February 20th, 2010 at 9:54 pm
After reading above and thinking about PETA I went and kicked my dog.
February 21st, 2010 at 10:16 am
I am glad that your are so caring for your horse, Cris. Things do happen on the backstretch that go unnoticed. It is seen a lot in the claiming ranks. These “policing agencies” you mentioned also turn the other cheek so to say. No one is saying trainers, grooms, hot walkers do not work hard. I was apart of it at one time. I know how hard they work. But still there is abuse whether you have seen it or not. You are a good example for what we would gladly welcome in this industry.
On a different note, yesterday there was an 11 year old mare running at Beulah Park, claiming tag of 2500. How I would have loved to claim her and let her finish her life out at a farm. Of course, I don’t have 2500 to do so. At one time she was running at good tracks, one being Keeneland as I remember her. She has made 58 starts and won 149,075. What will become of her? There is some cleaning up that needs to be done.
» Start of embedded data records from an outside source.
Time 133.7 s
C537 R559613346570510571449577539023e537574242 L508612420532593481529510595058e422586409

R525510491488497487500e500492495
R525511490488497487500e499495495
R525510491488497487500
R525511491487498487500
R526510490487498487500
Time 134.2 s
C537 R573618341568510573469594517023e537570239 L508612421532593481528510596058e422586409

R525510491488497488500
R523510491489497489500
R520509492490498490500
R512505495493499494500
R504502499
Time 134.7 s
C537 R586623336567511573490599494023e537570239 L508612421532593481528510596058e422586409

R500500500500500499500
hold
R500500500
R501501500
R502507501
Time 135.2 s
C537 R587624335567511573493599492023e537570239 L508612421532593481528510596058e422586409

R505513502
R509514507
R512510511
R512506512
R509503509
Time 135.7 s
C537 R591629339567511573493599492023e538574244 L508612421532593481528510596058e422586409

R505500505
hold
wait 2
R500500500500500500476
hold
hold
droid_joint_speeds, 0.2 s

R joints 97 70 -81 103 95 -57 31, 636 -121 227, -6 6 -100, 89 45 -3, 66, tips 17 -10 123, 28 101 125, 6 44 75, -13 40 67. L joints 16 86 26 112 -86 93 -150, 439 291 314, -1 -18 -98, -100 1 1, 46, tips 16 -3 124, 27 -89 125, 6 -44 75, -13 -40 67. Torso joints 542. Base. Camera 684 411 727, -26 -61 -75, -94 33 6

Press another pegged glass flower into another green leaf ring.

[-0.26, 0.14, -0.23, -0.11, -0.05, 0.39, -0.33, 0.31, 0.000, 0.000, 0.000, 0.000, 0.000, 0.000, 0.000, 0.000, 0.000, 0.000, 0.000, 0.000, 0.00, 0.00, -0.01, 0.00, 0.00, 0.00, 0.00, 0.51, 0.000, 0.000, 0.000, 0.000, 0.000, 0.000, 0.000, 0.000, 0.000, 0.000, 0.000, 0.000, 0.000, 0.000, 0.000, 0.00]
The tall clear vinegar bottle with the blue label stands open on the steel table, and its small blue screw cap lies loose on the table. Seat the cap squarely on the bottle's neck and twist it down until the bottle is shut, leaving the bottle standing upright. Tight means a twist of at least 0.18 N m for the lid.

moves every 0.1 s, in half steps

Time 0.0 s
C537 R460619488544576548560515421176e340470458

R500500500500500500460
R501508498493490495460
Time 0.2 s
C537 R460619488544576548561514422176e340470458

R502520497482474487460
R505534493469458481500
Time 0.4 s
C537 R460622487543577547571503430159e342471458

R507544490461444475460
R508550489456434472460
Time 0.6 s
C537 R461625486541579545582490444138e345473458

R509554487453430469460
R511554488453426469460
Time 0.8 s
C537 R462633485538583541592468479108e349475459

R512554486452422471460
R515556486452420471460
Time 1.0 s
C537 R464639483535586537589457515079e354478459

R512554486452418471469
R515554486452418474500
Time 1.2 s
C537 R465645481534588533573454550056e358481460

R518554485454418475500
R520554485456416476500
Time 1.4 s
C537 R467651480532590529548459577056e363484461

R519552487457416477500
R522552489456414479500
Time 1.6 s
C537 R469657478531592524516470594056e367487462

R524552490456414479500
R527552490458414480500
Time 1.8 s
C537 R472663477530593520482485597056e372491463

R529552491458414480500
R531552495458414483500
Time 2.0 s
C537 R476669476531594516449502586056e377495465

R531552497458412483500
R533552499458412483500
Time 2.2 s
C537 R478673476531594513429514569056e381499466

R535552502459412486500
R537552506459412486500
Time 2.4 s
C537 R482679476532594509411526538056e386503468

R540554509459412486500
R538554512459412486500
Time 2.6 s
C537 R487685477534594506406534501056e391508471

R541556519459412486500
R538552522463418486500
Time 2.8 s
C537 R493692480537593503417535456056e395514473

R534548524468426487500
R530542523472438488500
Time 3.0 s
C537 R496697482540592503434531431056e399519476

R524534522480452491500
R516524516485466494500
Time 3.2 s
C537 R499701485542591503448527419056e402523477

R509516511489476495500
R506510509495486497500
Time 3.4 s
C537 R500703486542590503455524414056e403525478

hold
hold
February 21st, 2010 at 2:06 pm
I love horse racing and don’t agree with PETA in this instance.
BUT, I do think the industry needs to take several major steps to ensure the safety of all thoroughbreds who race. The first, and most important, is a nationwide ban on all medications. If a horse needs medication to run, than he isn’t a fit horse. Yea, I understand that some owners of bloodstock will be burned because the majority of horses bred today require medication to run. Its time that changes. They don’t use medication in Europe and the industry seems to be doing just fine. Banning all medications will ensure a stronger and better breed of horse and I believe ultimately would result in less horses breaking down.
February 24th, 2010 at 9:12 am
Cris you do realize horses are grazing animals don't you? They are by nature herd animals who need to walk miles while eating and be out with other horses so don't think for one minute that when we lock horses in a stall 22-23 hours a day we are doing them a dis-service.
February 24th, 2010 at 9:13 am
Horses are grazing herd animals and locking them in a stall 22-23 hours a day no matter how clean their stall is or how much hay we feed them we are doing them a dis-service.